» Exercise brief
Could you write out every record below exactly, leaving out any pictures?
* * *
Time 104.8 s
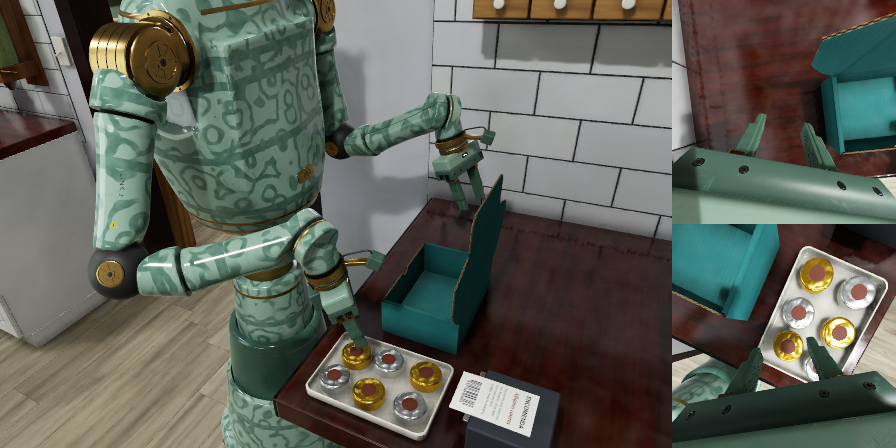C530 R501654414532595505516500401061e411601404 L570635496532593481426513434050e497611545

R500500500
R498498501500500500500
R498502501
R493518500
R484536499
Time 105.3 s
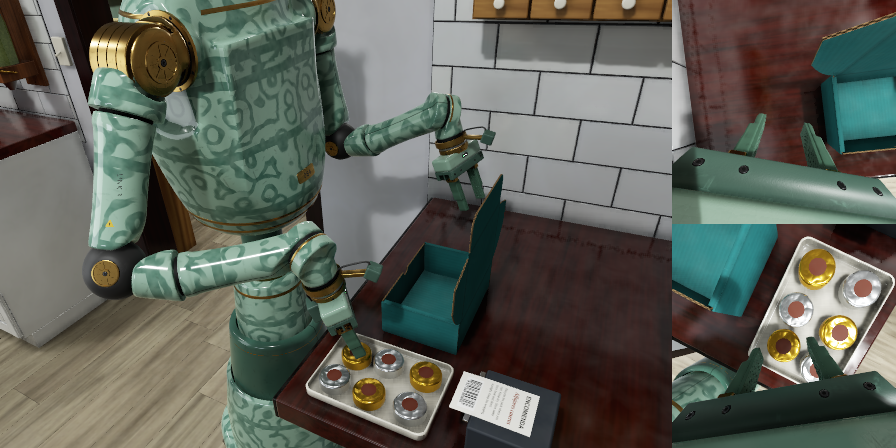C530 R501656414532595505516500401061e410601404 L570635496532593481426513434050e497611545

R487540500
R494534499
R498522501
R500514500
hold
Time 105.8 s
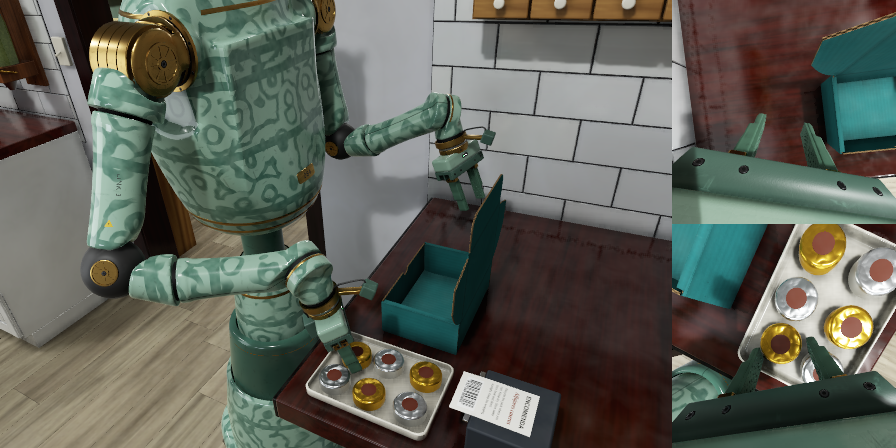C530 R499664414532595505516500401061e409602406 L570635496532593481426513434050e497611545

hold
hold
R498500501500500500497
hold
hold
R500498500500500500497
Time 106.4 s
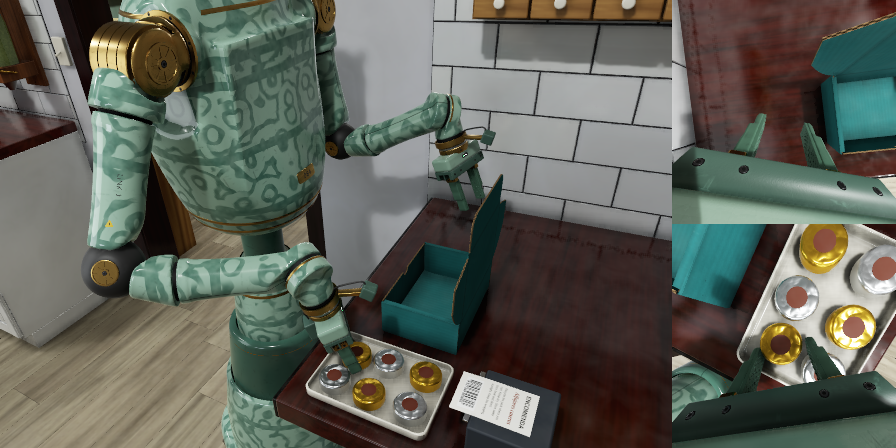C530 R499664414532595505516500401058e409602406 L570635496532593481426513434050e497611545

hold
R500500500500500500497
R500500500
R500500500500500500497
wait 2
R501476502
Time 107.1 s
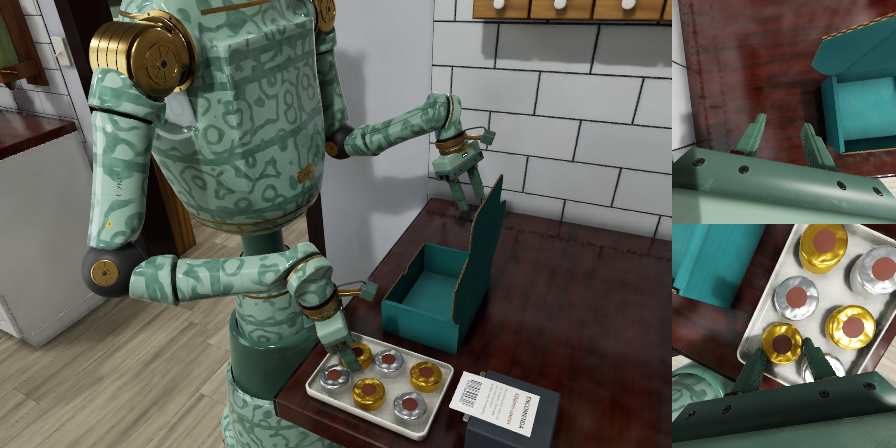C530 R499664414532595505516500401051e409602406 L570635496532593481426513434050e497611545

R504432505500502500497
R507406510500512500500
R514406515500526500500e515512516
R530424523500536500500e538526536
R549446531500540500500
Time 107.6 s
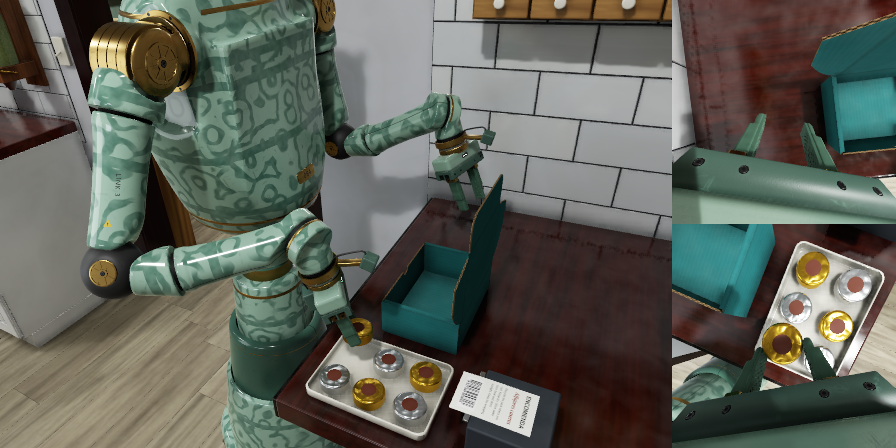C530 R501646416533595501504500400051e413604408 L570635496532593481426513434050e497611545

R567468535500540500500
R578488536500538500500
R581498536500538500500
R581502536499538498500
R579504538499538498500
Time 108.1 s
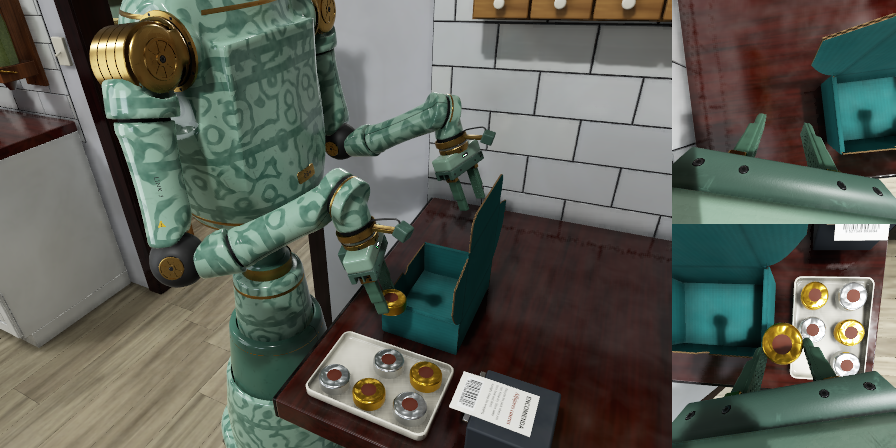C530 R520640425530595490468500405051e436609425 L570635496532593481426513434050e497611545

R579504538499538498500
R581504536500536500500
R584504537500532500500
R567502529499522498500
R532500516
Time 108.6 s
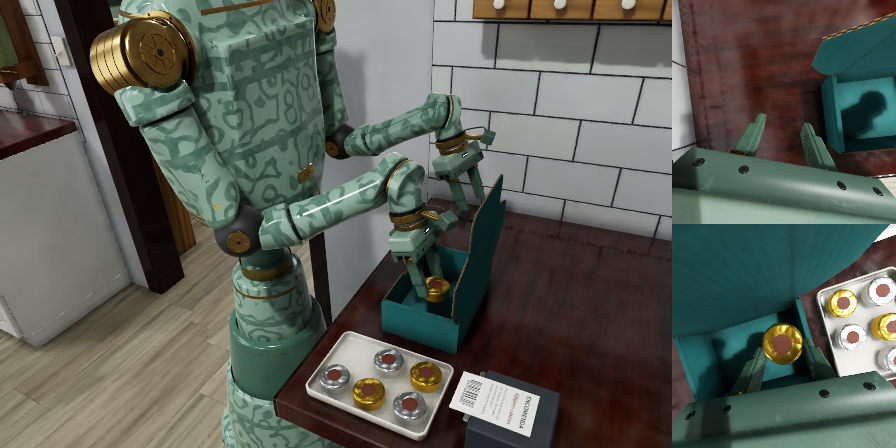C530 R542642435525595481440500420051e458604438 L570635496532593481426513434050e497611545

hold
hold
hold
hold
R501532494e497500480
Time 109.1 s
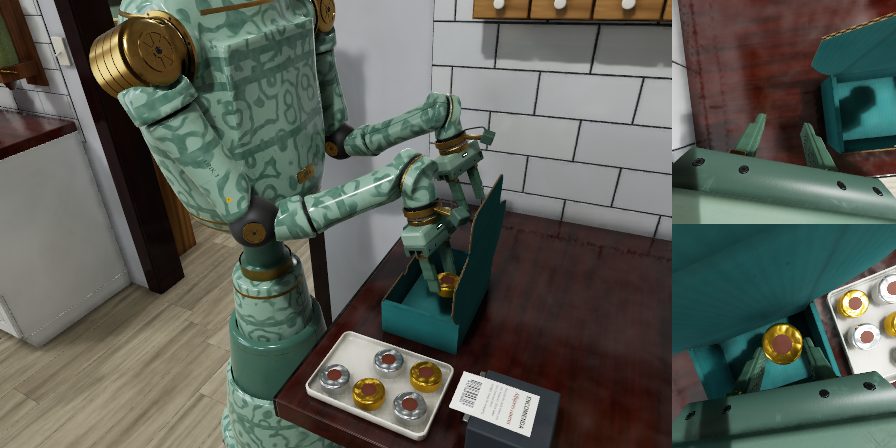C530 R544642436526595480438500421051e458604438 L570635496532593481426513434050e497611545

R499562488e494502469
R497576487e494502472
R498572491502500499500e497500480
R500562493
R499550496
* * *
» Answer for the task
Time 104.8 s
C530 R501654414532595505516500401061e411601404 L570635496532593481426513434050e497611545

R500500500
R498498501500500500500
R498502501
R493518500
R484536499
Time 105.3 s
C530 R501656414532595505516500401061e410601404 L570635496532593481426513434050e497611545

R487540500
R494534499
R498522501
R500514500
hold
Time 105.8 s
C530 R499664414532595505516500401061e409602406 L570635496532593481426513434050e497611545

hold
hold
R498500501500500500497
hold
hold
R500498500500500500497
Time 106.4 s
C530 R499664414532595505516500401058e409602406 L570635496532593481426513434050e497611545

hold
R500500500500500500497
R500500500
R500500500500500500497
wait 2
R501476502
Time 107.1 s
C530 R499664414532595505516500401051e409602406 L570635496532593481426513434050e497611545

R504432505500502500497
R507406510500512500500
R514406515500526500500e515512516
R530424523500536500500e538526536
R549446531500540500500
Time 107.6 s
C530 R501646416533595501504500400051e413604408 L570635496532593481426513434050e497611545

R567468535500540500500
R578488536500538500500
R581498536500538500500
R581502536499538498500
R579504538499538498500
Time 108.1 s
C530 R520640425530595490468500405051e436609425 L570635496532593481426513434050e497611545

R579504538499538498500
R581504536500536500500
R584504537500532500500
R567502529499522498500
R532500516
Time 108.6 s
C530 R542642435525595481440500420051e458604438 L570635496532593481426513434050e497611545

hold
hold
hold
hold
R501532494e497500480
Time 109.1 s
C530 R544642436526595480438500421051e458604438 L570635496532593481426513434050e497611545

R499562488e494502469
R497576487e494502472
R498572491502500499500e497500480
R500562493
R499550496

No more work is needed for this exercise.